Monday, 13 May
Support for carers
On Sunday I was pleased to see media coverage of the
RCGP’s call for more support for carers. Our GP colleagues say
carers should have routine appointments and checks for depression
and other mental health problems. Although this is good to hear,
the challenge is more than just helping carers maintain good mental
and physical health. Will all the other support services they need
be adequately resourced to help make high quality care in the
community fact, rather than mantra? Last week I blogged about the
Queen’s Speech, and hopefully some positives will come out of that
for those with mental illness and their carers.
Celebrations in Northern Ireland
At the end of last week, I had the privilege of being part of
the 10-year celebration of RCPsych in Northern
Ireland. The conference was held beside the beautiful Mourne
Mountains. In my clinical life, I have spent more than 30 years
visiting Northern Ireland to work with child services and their
complex, high risk young people. This visit reminded me that I have
seen many changes there, through both troubled and good times.
The impact of their major health review, Bamford, is certainly
now to be seen. Northern Ireland is facing the same challenges as
in the rest of the UK – balancing the delivery of intensive
community-based services and public mental health prevention,
whilst improving the fabric and capacity of inpatient services for
those who require them.
The RCPsych in Northern Ireland is a close-knit, thriving family
– and meeting their many new members showed me that they are facing
a very secure future. The health minister,
Edwin Poots, addressed the meeting and was rightly praising of
all that the College has achieved – thanks in no small part to the
College staff over in the Divisional office, led by Nora
McNairney.
We enjoyed many good presentations at the meeting, covering all
ages and aspects of psychiatry. Creativity emerged as a key theme,
through academic discussions, conversations and social events. It
was particularly good to hear from a social media expert that
blogging is an effective way of communicating. He was also very
positive about the @rcpsych Twitter feed, where we aim to send out
positive, informative messages about mental health and psychiatry,
and engage in discussion.
The meeting was also an opportunity to bid
farewell to Dr Philip McGarry, who has chaired the Division for the
last four years and done a fantastic job. Although we are sad to
see him go, I am very pleased to welcome the incoming Chair, Dr
Diana Day-Cody.
Troubled waters
At the end of this week, I will fly to San
Francisco for the 2013
Annual Meeting of the American Psychiatric Association.
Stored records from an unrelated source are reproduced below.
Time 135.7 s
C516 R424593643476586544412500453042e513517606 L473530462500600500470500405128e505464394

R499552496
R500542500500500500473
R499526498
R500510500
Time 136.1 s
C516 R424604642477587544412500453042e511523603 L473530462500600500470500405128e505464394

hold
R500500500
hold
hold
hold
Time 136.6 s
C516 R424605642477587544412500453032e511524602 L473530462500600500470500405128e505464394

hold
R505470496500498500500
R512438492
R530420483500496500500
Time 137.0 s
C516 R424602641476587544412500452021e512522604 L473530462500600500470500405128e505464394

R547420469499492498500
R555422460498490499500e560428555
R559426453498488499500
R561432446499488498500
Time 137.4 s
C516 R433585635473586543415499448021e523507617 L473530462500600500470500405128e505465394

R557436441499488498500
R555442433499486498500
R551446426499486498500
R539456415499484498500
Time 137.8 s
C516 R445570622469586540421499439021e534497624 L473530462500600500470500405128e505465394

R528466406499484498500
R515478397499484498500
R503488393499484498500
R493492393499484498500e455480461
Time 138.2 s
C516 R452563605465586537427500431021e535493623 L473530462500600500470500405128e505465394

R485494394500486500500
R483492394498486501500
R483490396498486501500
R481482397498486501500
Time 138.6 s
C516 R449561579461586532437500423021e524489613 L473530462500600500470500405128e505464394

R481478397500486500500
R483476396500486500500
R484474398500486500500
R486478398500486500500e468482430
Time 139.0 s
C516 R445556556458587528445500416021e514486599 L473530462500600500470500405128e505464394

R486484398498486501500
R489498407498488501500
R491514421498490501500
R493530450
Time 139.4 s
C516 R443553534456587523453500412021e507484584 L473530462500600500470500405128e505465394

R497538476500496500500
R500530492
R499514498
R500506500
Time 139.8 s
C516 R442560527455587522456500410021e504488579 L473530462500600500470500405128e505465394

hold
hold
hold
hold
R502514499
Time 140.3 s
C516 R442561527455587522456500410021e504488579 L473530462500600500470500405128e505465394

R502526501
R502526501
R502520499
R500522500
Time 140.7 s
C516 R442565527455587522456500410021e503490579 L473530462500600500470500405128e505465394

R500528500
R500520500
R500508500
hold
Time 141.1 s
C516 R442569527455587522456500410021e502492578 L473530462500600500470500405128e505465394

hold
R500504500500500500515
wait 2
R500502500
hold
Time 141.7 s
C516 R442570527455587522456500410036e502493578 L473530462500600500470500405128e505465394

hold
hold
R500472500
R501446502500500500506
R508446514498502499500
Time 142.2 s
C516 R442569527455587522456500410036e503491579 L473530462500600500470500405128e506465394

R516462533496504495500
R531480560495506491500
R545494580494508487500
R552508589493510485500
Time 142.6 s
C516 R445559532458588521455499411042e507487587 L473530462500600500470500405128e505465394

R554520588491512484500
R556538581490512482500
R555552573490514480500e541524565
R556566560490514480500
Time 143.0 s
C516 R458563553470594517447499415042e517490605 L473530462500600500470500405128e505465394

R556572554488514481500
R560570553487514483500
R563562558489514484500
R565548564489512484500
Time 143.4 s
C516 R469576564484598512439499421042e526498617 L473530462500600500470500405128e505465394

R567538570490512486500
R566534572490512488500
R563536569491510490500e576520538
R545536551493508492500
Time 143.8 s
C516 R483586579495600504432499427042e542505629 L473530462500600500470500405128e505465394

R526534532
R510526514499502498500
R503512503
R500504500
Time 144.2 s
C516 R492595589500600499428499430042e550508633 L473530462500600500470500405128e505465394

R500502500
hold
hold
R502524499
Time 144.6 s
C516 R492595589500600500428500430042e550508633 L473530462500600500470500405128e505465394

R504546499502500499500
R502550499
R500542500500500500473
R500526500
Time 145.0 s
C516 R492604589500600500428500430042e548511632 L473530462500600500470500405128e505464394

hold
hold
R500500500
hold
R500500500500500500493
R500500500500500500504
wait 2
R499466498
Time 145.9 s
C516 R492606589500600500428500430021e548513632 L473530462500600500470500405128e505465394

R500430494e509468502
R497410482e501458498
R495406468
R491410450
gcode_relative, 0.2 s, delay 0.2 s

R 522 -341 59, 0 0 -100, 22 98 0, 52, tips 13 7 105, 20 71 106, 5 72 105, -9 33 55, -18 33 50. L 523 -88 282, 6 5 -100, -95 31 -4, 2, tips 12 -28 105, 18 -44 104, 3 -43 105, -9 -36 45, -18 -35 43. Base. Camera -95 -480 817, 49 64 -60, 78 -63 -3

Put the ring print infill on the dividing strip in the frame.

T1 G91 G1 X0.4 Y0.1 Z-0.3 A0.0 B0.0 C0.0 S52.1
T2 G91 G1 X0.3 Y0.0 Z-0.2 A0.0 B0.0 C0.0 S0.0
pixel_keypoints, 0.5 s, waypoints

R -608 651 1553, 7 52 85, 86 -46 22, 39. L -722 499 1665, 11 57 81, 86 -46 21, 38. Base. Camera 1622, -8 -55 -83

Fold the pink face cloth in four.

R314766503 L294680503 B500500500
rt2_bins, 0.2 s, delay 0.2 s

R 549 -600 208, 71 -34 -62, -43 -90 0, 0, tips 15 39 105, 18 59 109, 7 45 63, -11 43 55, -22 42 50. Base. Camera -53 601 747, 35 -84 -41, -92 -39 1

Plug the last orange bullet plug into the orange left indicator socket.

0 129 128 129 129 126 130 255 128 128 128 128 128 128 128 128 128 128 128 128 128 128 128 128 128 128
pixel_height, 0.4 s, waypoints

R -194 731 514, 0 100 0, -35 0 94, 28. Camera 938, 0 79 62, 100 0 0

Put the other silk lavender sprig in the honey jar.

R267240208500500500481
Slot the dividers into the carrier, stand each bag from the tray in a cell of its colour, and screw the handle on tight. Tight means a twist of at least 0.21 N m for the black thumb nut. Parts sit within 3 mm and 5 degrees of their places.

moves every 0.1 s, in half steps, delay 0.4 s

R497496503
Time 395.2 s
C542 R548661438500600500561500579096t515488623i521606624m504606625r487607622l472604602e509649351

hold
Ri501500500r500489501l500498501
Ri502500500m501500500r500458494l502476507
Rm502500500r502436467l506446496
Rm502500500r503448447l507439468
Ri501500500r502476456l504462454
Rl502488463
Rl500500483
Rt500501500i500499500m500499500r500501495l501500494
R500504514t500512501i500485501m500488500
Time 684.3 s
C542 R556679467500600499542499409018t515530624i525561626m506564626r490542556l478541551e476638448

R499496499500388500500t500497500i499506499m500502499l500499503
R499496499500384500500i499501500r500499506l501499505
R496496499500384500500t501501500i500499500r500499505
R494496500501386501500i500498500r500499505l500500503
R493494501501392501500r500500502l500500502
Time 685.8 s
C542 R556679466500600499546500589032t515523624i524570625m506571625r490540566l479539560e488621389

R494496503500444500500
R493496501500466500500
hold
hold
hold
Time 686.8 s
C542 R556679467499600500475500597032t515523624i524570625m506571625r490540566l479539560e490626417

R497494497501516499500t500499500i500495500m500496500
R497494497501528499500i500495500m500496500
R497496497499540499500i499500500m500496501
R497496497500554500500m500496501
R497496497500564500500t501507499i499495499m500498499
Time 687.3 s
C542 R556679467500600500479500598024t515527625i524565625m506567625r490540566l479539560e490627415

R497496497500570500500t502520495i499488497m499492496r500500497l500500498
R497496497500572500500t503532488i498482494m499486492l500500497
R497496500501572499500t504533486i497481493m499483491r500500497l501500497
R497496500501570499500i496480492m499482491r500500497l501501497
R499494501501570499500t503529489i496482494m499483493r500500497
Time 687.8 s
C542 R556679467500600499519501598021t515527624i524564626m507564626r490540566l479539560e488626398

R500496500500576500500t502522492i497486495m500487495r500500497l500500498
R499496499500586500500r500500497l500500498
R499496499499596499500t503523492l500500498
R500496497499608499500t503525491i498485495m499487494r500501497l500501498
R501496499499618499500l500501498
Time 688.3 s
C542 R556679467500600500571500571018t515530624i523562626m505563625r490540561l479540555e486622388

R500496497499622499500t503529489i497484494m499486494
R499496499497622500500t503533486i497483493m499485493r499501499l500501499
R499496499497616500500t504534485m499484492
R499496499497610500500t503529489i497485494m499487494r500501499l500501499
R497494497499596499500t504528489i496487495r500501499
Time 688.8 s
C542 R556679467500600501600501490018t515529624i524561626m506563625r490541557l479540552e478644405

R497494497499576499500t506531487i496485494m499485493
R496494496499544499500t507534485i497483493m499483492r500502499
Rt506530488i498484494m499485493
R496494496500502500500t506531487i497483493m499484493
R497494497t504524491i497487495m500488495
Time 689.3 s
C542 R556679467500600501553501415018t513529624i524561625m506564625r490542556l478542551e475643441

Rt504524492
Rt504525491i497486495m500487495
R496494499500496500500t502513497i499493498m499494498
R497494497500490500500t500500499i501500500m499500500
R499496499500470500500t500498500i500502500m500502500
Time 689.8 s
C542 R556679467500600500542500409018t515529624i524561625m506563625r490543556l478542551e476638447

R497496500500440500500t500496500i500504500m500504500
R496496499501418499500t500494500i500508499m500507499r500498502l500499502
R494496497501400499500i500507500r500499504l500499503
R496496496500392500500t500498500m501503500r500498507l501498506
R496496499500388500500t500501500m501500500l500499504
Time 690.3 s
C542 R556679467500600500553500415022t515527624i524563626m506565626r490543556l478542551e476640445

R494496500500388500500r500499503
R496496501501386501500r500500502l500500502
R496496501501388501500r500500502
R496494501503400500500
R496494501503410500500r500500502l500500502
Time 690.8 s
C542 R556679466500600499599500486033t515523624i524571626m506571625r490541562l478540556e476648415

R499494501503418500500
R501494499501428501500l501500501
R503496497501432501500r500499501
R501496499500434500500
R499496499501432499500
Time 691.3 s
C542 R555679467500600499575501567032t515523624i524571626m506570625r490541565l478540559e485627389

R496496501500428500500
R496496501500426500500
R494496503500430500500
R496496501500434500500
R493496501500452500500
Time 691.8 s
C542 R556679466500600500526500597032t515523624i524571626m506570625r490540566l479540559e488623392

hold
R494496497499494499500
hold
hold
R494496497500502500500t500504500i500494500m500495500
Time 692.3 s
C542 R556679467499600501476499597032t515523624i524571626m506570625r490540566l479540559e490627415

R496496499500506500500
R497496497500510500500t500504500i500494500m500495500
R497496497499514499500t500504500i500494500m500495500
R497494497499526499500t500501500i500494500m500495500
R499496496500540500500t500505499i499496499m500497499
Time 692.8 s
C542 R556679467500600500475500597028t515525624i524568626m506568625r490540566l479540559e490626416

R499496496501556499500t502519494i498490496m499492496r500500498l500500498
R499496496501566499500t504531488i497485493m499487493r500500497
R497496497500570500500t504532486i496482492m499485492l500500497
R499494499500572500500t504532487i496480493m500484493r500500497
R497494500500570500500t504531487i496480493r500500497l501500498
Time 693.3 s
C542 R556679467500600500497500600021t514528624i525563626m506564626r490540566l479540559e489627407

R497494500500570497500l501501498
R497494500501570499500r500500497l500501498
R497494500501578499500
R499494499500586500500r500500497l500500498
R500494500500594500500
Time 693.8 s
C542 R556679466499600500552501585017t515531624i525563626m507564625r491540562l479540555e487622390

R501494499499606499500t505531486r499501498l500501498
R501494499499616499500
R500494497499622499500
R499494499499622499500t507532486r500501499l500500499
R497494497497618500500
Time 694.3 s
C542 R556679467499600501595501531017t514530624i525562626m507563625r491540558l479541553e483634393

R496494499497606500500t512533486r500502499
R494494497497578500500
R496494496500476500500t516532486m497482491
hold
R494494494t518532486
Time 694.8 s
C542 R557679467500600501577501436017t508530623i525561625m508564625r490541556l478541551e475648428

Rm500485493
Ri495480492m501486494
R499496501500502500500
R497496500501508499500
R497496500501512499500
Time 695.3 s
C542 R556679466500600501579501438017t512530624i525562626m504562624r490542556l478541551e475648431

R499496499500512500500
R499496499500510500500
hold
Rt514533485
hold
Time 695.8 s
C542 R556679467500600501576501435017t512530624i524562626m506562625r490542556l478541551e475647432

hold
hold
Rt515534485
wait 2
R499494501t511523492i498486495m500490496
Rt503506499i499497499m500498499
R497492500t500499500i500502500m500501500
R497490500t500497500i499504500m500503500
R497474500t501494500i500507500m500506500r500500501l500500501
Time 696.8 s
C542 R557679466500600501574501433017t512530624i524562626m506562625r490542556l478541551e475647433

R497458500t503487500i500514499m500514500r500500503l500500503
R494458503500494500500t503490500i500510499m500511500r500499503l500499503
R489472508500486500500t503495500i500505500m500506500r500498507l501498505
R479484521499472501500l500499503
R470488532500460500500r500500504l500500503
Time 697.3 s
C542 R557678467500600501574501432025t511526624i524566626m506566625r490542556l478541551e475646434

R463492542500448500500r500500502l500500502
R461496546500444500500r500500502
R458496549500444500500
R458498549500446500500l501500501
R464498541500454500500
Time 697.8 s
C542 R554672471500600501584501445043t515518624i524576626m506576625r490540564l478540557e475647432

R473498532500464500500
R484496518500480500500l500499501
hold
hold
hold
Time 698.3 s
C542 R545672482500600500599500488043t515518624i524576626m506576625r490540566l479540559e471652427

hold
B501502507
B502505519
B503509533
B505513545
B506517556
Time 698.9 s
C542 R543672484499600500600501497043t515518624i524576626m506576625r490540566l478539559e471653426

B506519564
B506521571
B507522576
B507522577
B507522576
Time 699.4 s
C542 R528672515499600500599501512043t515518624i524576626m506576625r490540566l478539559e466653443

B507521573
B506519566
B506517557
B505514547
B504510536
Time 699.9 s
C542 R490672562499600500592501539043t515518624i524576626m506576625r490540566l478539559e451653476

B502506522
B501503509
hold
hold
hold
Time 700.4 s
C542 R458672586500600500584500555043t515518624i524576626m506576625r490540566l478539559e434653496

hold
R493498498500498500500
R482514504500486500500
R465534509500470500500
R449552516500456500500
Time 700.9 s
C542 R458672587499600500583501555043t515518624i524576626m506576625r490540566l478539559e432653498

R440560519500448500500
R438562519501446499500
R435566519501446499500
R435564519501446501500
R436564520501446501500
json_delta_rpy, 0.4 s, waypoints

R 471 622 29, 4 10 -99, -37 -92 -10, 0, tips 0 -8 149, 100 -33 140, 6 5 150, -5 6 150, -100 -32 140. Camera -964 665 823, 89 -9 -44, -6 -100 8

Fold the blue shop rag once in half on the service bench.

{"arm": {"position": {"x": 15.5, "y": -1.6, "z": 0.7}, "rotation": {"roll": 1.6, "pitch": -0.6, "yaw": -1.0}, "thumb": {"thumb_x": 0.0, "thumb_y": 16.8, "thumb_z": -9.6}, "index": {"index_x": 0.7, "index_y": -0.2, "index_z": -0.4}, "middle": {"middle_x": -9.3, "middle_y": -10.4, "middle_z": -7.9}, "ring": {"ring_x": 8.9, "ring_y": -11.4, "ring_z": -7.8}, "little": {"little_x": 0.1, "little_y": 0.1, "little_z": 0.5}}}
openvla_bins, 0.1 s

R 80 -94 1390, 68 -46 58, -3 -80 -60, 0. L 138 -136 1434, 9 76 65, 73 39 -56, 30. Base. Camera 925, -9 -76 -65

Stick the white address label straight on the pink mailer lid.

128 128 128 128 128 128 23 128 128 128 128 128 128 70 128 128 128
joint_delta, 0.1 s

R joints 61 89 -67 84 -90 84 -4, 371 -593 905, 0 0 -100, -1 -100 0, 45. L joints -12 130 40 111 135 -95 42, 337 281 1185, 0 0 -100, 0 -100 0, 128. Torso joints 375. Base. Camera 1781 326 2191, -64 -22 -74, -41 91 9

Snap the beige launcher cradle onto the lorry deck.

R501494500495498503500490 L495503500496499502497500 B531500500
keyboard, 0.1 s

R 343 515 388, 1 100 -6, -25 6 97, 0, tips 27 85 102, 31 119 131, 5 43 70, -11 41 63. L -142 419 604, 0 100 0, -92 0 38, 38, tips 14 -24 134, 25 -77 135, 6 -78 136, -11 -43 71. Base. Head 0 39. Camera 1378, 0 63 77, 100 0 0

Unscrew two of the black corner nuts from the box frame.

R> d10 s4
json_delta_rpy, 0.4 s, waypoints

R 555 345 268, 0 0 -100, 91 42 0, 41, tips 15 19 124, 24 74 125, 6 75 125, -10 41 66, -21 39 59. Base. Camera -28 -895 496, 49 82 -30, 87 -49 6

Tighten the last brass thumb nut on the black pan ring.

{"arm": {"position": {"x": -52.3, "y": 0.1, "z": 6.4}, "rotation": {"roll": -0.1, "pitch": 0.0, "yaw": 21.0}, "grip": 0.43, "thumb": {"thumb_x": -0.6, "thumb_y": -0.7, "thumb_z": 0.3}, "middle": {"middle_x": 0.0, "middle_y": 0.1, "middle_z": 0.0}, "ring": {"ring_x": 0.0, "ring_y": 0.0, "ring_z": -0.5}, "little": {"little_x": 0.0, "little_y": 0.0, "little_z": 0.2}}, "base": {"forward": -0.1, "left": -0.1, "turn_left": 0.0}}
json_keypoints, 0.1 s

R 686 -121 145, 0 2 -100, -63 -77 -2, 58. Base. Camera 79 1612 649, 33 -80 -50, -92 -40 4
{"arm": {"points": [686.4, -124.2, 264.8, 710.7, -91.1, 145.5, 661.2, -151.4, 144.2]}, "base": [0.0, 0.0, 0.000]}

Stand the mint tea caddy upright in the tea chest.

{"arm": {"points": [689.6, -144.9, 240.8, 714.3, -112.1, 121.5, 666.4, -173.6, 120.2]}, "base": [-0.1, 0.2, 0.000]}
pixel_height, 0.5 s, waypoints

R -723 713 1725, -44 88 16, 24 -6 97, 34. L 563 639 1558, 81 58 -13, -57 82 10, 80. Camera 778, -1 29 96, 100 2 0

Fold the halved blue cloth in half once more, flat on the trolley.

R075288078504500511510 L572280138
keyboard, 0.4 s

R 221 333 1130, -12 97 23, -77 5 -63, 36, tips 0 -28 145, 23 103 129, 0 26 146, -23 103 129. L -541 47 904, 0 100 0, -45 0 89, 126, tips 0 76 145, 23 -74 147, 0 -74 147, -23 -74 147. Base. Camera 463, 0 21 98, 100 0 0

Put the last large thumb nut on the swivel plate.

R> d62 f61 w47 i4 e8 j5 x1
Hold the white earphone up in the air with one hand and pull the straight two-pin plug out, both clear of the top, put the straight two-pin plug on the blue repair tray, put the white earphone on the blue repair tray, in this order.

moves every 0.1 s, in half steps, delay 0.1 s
The
meeting will be hit by the storms that are already building up
around the launch of DSM-5.
The fifth version of the DSM has already
received extensive media coverage here in the UK, with many people
using its imminent publication to raise concerns about psychiatry
and the classification and diagnosis of mental illness. Whatever
your personal views of DSM-5, my concern is that its publication is
providing the focus for ill-informed psychiatry bashing. In some
areas, this is being turned into a ‘turf war’ between psychiatrists
and psychologists.
But these arguments are distracting us from
the real challenge – which is providing high-quality mental health
services and treatment to patients and carers. At this time, we
should all be immersed in advising on the new commissioning changes
in England, and celebrating advances in neuro and social science
research.
The issue of diagnosis and classification was
raised at a recent meeting of our Service User and Carer Forums,
and I was interested to hear their thoughts. “I like my label – I
know what I’m up against” was one of the comments. There was a
general feeling that receiving a diagnosis can be difficult to
accept – but that it can also be helpful and bring about a better
understanding of how to manage the illness. Some people also
recognised the importance of diagnosis organisations (such as
Depression Alliance and Bipolar UK) in offering hope, mutual
support, and an opportunity to share experience and knowledge.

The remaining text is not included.